CDR also formerly invested in naviHealth, which is now owned by UnitedHealth Group’s Optum.

“With CD&R’s established physician relationships, value-based care expertise and record of providing strategic capital to a wide range of businesses, we are certain that these divisions are well-positioned for success under the joint ownership of Humana and CDR,” Diamond said.

Between the UnitedHealth Group (NYSE: UNH)-LHC Group Inc. (Nasdaq: LHCG) deal and this one, there have been two multi-billion dollar purchases in home care, home health and hospice in less than a month. And who knows what could ultimately happen with Enhabit Home Health & Hospice, the former Encompass Health (NYSE: EHC) business segment

Whether it’s a trend – or just an anomalous period of time – remains to be seen, Les Levinson, co-chair of the transactional health care practice at Robinson & Cole LLP, told Home Health Care News.

“I think we’re all going to just keep our eyes open to see if this is the beginning of a trend,” Levinson said. “A trend where you’re seeing these transactions happening, and happening more frequently. These transactions clearly stand out due to their financial terms, with numbers that are different than ones we’ve been seeing before.”

Humana initially acquired part of Kindred at Home in 2018. Three years later – in April of last year – it acquired the rest. Kindred at Home is one of the largest home health providers in the country, if not the largest. The transition from the Kindred brand to Humana’s “CenterWell” brand is currently underway.

Immediately after that deal, which was worth $8.1 billion in terms of enterprise value, Humana announced that it would be looking to divest Kindred’s hospice and personal care assets, viewing them as non-essential to a home-based, value-based strategy. 

But Humana is, again, maintaining that 40% stake. 

“[Humana] still has a fairly sizable minority stake here,” Levinson said. “It’s hedging its bet a little bit and keeping a foot in the door. They say that they want to be collaborative with others, but at the same time, they’re keeping a hand on the wheel.”
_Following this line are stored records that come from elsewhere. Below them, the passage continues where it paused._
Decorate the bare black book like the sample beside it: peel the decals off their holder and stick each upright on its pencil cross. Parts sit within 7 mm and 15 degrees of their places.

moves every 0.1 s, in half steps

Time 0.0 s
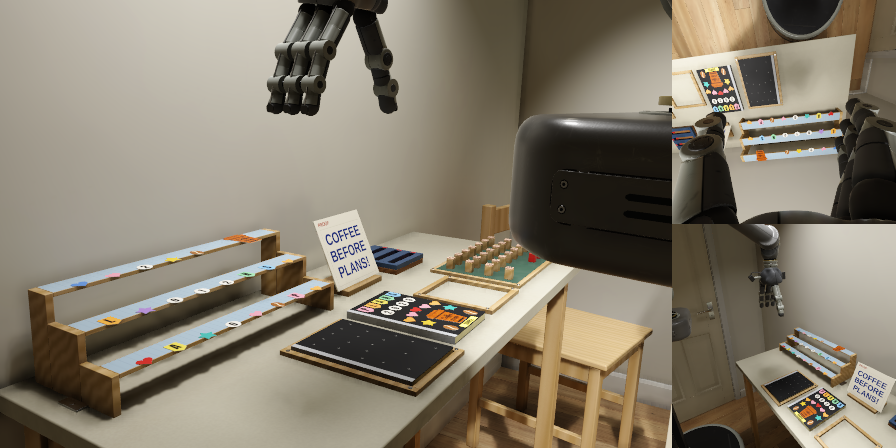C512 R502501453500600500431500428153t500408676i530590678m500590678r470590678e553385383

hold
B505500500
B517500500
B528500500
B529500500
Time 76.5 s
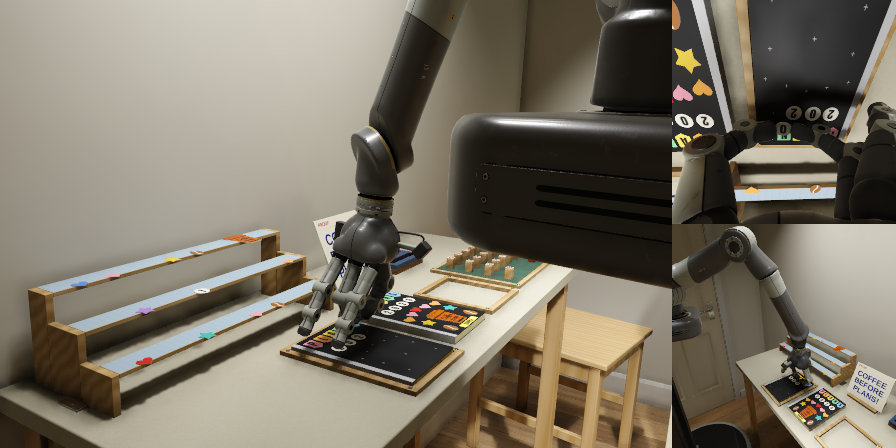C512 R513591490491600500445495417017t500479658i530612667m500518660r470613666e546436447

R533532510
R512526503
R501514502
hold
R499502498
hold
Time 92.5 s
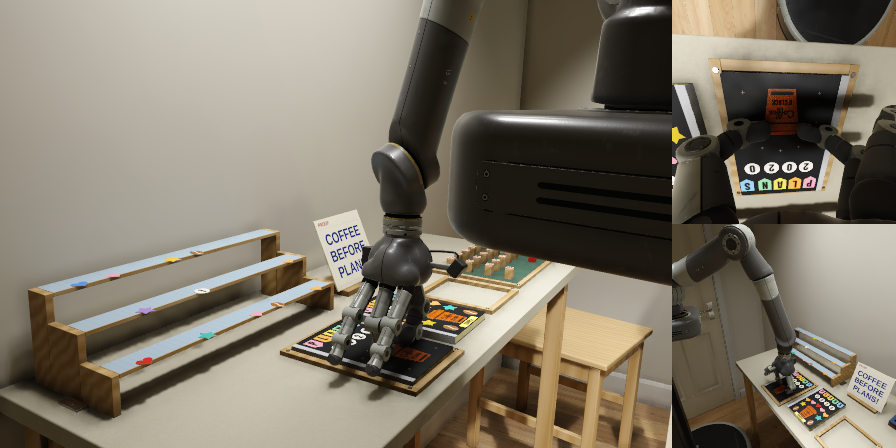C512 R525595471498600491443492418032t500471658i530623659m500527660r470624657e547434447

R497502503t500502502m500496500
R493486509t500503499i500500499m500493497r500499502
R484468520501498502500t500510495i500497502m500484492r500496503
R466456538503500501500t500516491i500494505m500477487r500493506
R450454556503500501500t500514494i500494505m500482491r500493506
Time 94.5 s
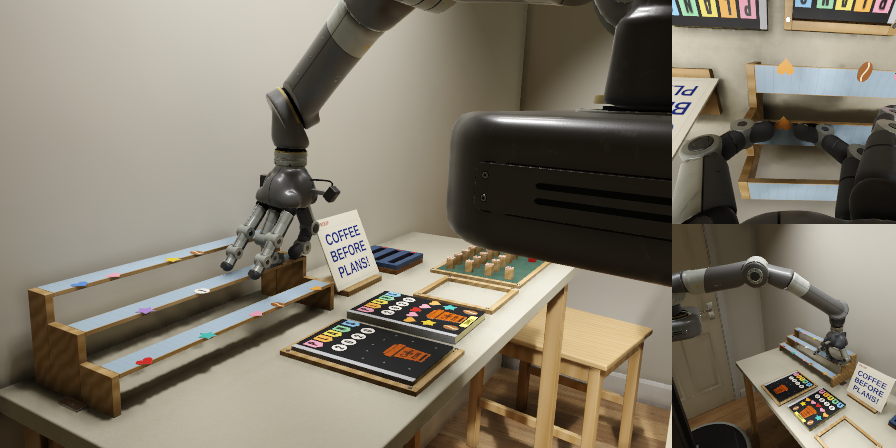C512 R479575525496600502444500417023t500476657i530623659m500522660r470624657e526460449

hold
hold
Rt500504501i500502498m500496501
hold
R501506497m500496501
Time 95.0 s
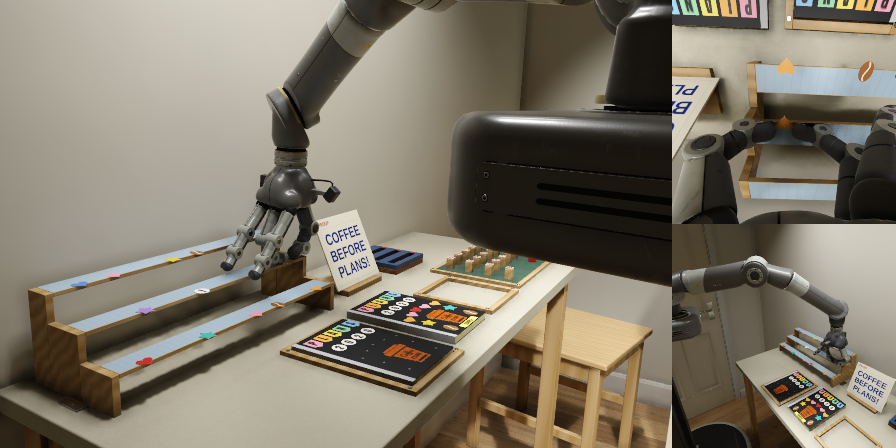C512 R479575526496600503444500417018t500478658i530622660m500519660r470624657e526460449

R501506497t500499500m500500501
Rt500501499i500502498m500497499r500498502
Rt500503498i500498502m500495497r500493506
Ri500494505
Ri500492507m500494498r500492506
From Humana’s perspective, the deal also obviously brings in something valuable: cash. Despite that, it’s possible that CDR may have gotten a relatively good deal, given other home health and hospice company valuation comparisons currently.

“They’re able to bring in a bunch of cash and improve their balance sheet, while still maintaining a sizable minority investment,” Levinson said. “They may have felt, given current valuations, that it was a good time to sell. Usually when you hold out to get the best possible price [for an asset], it doesn’t usually work out. Selling at an attractive price profit is not a bad strategy.”